En la calle espera siempre la multitud acordonada y ávida de noticias, hombres y mujeres sedientos de una realidad que preferirían ignorar, aunque no sean conscientes de ello. Se repiten las fisonomías de los portales, ingenuamente pretenciosos, iluminados con esas bombillas fluorescentes que anticipan la tristeza del luto, el ficus en su jardinera de piedra artificial, las trazas de la fregona en las esquinas ennegrecidas de los peldaños de terrazo. Sorprenden los olores a hogar desconocido, la urgencia y artificiosidad del desorden, la aparente indiferencia de ese jubileo de profesionales con y sin uniforme que entran y salen, van y vienen, sus gestos estereotipados y el aire distante de quienes se ven obligados a resolver un enigma cuyas coordenadas han visto ya muchas veces.

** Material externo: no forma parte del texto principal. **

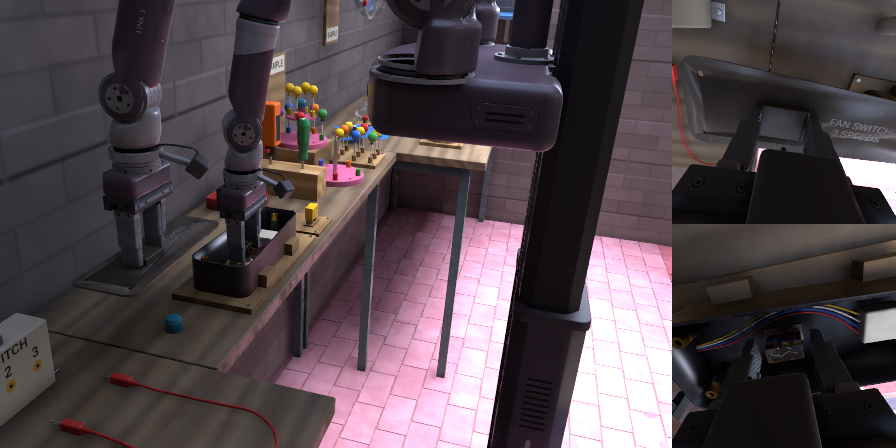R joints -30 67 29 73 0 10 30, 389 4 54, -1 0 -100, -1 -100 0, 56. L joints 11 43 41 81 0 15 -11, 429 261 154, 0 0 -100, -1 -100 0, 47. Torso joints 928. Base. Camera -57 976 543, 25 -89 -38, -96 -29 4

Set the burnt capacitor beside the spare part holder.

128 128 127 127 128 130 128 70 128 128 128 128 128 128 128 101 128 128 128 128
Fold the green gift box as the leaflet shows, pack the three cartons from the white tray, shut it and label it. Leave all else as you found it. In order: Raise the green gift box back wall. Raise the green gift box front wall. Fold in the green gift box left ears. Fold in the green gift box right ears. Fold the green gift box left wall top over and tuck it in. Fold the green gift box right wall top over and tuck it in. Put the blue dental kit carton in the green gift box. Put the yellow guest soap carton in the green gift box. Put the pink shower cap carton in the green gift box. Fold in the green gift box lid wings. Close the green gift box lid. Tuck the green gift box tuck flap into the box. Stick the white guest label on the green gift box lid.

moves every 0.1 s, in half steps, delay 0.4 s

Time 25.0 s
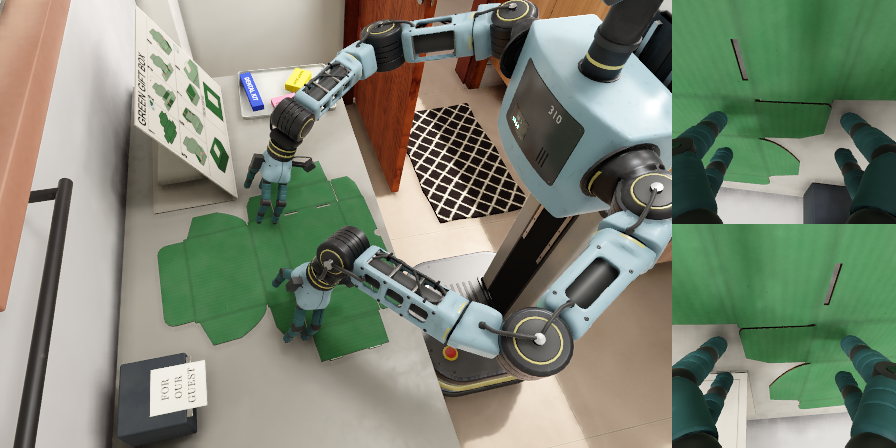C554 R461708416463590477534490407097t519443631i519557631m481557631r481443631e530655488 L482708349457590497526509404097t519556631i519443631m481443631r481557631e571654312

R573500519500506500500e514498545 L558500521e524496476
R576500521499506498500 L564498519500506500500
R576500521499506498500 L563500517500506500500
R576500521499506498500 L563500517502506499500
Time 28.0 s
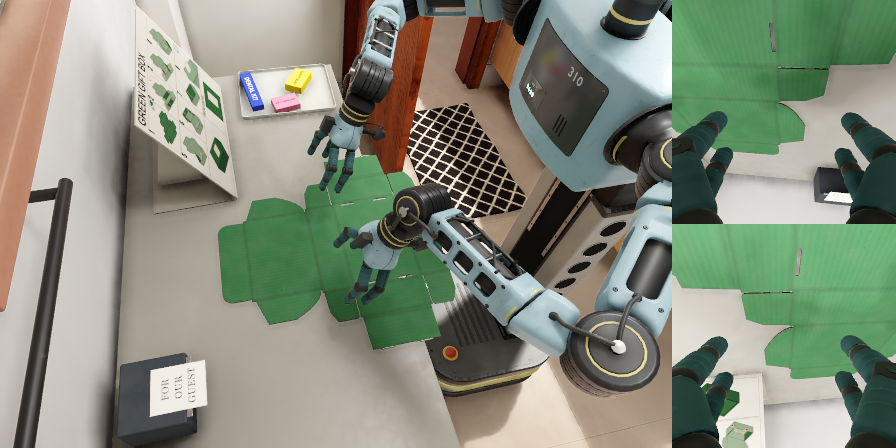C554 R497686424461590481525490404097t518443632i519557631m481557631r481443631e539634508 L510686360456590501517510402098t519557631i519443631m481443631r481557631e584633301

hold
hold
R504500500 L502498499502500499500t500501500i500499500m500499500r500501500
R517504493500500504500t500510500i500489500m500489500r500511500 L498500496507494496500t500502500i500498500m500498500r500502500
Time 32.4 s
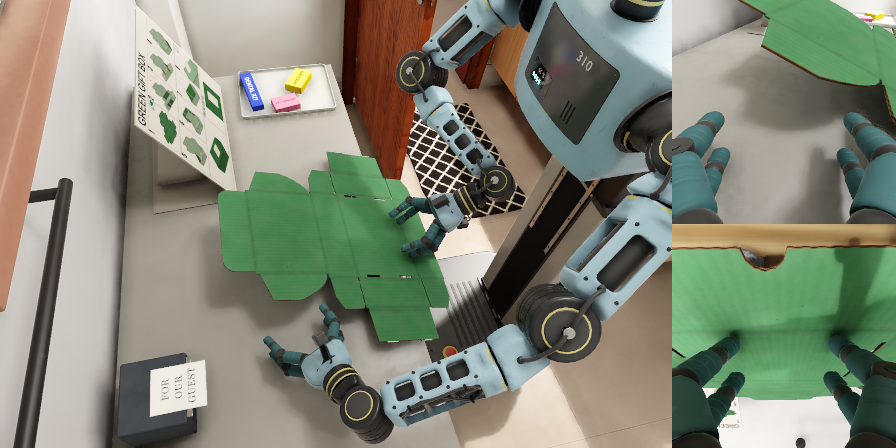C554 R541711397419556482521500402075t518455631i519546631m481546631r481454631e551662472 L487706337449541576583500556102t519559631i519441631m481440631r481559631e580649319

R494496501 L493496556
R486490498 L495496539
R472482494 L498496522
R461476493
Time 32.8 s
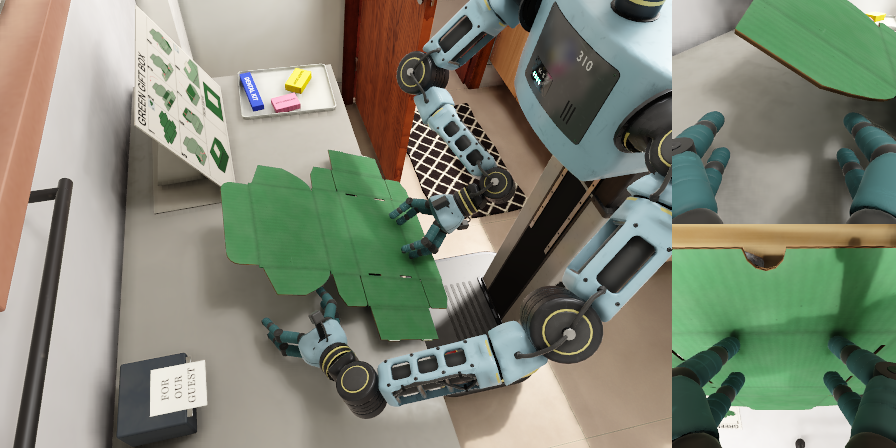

Preferirías mirar solo de refilón la sangre salpicada, los haces de gotas de todos los tamaños impresos en diferentes direcciones, sobre los muebles funcionales y las paredes pintadas de gotelé, y la sempiterna mancha en relieve del suelo, densa, granate, imitando el óvalo irregular de un enorme estómago. Jamás podrás acostumbrarte a la imagen impúdica del cuerpo, abandonado en un escorzo grotesco y claramente incompatible con la vida, sepultada la dignidad de la persona que fue bajo la radical fealdad de la violencia y la muerte.
Pero el nudo en la garganta, la dificultad para respirar y las inoportunas lágrimas solo llegan al descubrir el cesto de los juguetes dispuesto en una esquina de la estancia, con sus alegres colorines delatando la verdadera dimensión del horror.